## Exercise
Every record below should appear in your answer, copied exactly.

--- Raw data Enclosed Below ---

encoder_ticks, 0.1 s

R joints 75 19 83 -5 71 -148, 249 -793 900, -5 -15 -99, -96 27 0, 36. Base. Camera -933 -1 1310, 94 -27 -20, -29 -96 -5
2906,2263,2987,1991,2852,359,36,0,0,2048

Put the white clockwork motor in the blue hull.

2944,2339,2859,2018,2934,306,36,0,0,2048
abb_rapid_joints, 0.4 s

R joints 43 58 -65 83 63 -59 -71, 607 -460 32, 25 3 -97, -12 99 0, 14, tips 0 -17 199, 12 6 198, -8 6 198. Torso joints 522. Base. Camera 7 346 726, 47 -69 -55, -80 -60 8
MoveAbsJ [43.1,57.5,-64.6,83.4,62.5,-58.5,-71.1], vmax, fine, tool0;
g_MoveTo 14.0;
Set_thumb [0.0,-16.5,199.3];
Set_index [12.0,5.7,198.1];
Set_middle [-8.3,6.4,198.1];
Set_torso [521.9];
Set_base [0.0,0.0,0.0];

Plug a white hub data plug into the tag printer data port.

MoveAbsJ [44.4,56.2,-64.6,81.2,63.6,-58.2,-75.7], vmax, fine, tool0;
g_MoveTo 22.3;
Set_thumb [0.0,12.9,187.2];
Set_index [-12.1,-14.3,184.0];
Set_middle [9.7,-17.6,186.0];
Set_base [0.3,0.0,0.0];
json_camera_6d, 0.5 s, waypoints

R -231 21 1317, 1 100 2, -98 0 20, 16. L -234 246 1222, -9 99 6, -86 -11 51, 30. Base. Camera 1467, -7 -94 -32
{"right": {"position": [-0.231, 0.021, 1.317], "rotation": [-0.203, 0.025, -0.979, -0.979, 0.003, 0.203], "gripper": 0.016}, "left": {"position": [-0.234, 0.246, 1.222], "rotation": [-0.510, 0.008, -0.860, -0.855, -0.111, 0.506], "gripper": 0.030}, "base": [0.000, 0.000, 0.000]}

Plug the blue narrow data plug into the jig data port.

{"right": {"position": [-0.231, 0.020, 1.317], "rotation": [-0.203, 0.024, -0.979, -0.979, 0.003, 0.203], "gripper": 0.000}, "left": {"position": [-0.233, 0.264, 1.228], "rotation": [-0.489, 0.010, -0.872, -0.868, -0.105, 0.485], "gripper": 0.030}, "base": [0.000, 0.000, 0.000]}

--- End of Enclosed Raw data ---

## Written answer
encoder_ticks, 0.1 s

R joints 75 19 83 -5 71 -148, 249 -793 900, -5 -15 -99, -96 27 0, 36. Base. Camera -933 -1 1310, 94 -27 -20, -29 -96 -5
2906,2263,2987,1991,2852,359,36,0,0,2048

Put the white clockwork motor in the blue hull.

2944,2339,2859,2018,2934,306,36,0,0,2048
abb_rapid_joints, 0.4 s

R joints 43 58 -65 83 63 -59 -71, 607 -460 32, 25 3 -97, -12 99 0, 14, tips 0 -17 199, 12 6 198, -8 6 198. Torso joints 522. Base. Camera 7 346 726, 47 -69 -55, -80 -60 8
MoveAbsJ [43.1,57.5,-64.6,83.4,62.5,-58.5,-71.1], vmax, fine, tool0;
g_MoveTo 14.0;
Set_thumb [0.0,-16.5,199.3];
Set_index [12.0,5.7,198.1];
Set_middle [-8.3,6.4,198.1];
Set_torso [521.9];
Set_base [0.0,0.0,0.0];

Plug a white hub data plug into the tag printer data port.

MoveAbsJ [44.4,56.2,-64.6,81.2,63.6,-58.2,-75.7], vmax, fine, tool0;
g_MoveTo 22.3;
Set_thumb [0.0,12.9,187.2];
Set_index [-12.1,-14.3,184.0];
Set_middle [9.7,-17.6,186.0];
Set_base [0.3,0.0,0.0];
json_camera_6d, 0.5 s, waypoints

R -231 21 1317, 1 100 2, -98 0 20, 16. L -234 246 1222, -9 99 6, -86 -11 51, 30. Base. Camera 1467, -7 -94 -32
{"right": {"position": [-0.231, 0.021, 1.317], "rotation": [-0.203, 0.025, -0.979, -0.979, 0.003, 0.203], "gripper": 0.016}, "left": {"position": [-0.234, 0.246, 1.222], "rotation": [-0.510, 0.008, -0.860, -0.855, -0.111, 0.506], "gripper": 0.030}, "base": [0.000, 0.000, 0.000]}

Plug the blue narrow data plug into the jig data port.

{"right": {"position": [-0.231, 0.020, 1.317], "rotation": [-0.203, 0.024, -0.979, -0.979, 0.003, 0.203], "gripper": 0.000}, "left": {"position": [-0.233, 0.264, 1.228], "rotation": [-0.489, 0.010, -0.872, -0.868, -0.105, 0.485], "gripper": 0.030}, "base": [0.000, 0.000, 0.000]}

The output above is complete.